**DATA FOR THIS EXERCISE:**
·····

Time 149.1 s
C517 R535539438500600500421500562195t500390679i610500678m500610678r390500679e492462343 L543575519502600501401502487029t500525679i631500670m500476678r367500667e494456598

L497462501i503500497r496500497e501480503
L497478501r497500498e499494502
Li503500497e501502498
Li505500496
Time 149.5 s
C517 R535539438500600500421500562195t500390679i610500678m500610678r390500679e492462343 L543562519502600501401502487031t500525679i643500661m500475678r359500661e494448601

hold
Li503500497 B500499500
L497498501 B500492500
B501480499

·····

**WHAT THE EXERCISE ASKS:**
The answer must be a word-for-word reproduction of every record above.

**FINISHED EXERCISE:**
Time 149.1 s
C517 R535539438500600500421500562195t500390679i610500678m500610678r390500679e492462343 L543575519502600501401502487029t500525679i631500670m500476678r367500667e494456598

L497462501i503500497r496500497e501480503
L497478501r497500498e499494502
Li503500497e501502498
Li505500496
Time 149.5 s
C517 R535539438500600500421500562195t500390679i610500678m500610678r390500679e492462343 L543562519502600501401502487031t500525679i643500661m500475678r359500661e494448601

hold
Li503500497 B500499500
L497498501 B500492500
B501480499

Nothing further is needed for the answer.